QUOTE(BoF @ Sep 23 2007, 03:03 PM)

Ok Blackstone, who are the cowards here - those who voted for the resolution or those who voted against it?
I certainly wouldn't hand out any awards for courage to those Democrats who voted not to offend their paymasters at MoonBat.org. But like I said, the real cowards here are the ones who did everything they could to weasel out of having to take a stand one way or the other.
And really, I have a hard time seeing what's so cowardly about voting for a resolution that makes a decent point. I don't see where you've argued against the basic gist behind it, apart from making a very strained First Amendment argument.
QUOTE(nighttimer @ Sep 24 2007, 03:10 AM)

Speaking for this particular U.S. citizen, I don't think General Petraeus cares even one little bit about what MoveOn.org thinks about him.
Seeing as how they're not fit to shine his shoes, I'd say you're exactly right about that. And this goes right to the heart of this issue. I don't think anybody who voted for this resolution seriously felt that the General needed them to protect his tender feelings. If he can handle the head-chopping jihadists (and he handled them quite well in Mosul), he'd have no problem with whatever this band of pukes would have to say about him. He'd probably consider it a badge of honor that they don't like him.

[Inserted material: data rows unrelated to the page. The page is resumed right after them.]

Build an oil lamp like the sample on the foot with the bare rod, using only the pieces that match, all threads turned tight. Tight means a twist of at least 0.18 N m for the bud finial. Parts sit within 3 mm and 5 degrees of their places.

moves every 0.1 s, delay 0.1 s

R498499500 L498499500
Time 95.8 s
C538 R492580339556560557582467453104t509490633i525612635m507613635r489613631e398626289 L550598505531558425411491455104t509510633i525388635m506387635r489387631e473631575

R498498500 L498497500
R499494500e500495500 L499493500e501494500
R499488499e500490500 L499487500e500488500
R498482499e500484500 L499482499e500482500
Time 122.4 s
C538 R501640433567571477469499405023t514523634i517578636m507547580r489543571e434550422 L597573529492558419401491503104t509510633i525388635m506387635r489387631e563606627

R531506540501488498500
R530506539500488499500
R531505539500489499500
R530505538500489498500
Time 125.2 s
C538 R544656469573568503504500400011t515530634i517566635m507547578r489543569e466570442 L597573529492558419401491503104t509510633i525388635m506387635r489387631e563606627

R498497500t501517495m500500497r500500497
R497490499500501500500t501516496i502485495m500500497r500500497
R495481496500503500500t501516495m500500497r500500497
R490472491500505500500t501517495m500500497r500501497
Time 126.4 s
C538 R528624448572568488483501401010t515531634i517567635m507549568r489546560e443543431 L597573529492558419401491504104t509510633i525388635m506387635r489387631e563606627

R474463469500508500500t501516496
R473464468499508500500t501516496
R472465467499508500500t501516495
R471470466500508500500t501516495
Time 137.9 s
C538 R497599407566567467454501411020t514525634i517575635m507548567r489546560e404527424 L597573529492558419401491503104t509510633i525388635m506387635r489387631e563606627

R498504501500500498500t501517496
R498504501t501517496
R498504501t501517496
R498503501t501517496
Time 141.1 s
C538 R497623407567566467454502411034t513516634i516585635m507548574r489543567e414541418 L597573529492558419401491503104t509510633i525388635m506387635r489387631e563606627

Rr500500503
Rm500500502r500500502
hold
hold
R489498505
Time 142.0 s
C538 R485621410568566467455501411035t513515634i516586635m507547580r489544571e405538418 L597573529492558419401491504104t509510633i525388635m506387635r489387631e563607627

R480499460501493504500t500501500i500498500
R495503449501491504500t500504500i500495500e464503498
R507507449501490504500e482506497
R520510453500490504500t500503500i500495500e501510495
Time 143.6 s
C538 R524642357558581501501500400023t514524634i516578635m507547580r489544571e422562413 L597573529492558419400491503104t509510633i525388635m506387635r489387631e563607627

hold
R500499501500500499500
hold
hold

The purpose of this vote, as I explained above, is to prevent this one particular well-funded gang of radicals from throwing a hand grenade into the ongoing serious discussion of a very important and complex issue. Since character assassination is the only real weapon the radical left has, it makes sense to take it away from them, and the Senate's response did that quite well.
QUOTE(nighttimer quoting Kinsley)
But whatever your interpretation of the ad, all the gasping for air and waving of scented handkerchiefs among the war's most enthusiastic supporters is pretty comical.
As you and Kinsley well know, it's hardly only the "war's most enthusiastic supporters" who found that attempt at character assassination totally unwarranted. But it's fun, once again, to watch the Left project their own demagogic tendencies onto their opponents.
QUOTE
If anyone should suffer any consequences it's the 75 dimwits who voted
"Yea" for this pointless exercise in chest-thumping.
Speaking of pointless exercises in chest-thumping...
Seriously, what's the objection here? Is it that the Senate "wasted time"? Congress constantly wastes time on resolutions far more pointless than this without busting the spleens of liberals. And then there were those long days of Senate hearings some time back examining the vital national-security implications of steroid use in baseball. I'm sure we're all safer now thanks to those efforts. So is the real objection to this vote that the Senate wasted time, or that they made the whackjobs look bad?
And it gets even more interesting, by the way.
The Washington Post reported that there was a separate Democrat-sponsored resolution that Clinton and Obama voted for, that "that did not include MoveOn's name but said there had been an 'unwarranted personal attack' on Petraeus."
So if the first resolution wasted time, then these Democrats wasted even
more time on a resolution that said substantially the same thing, but worded it in a way that avoided offending the libwackos whose tune they're increasingly dancing to. So if those 72 senators who voted for the first resolution were "dimwitted", then this would have to make Clinton and Obama positively quasar-stupid.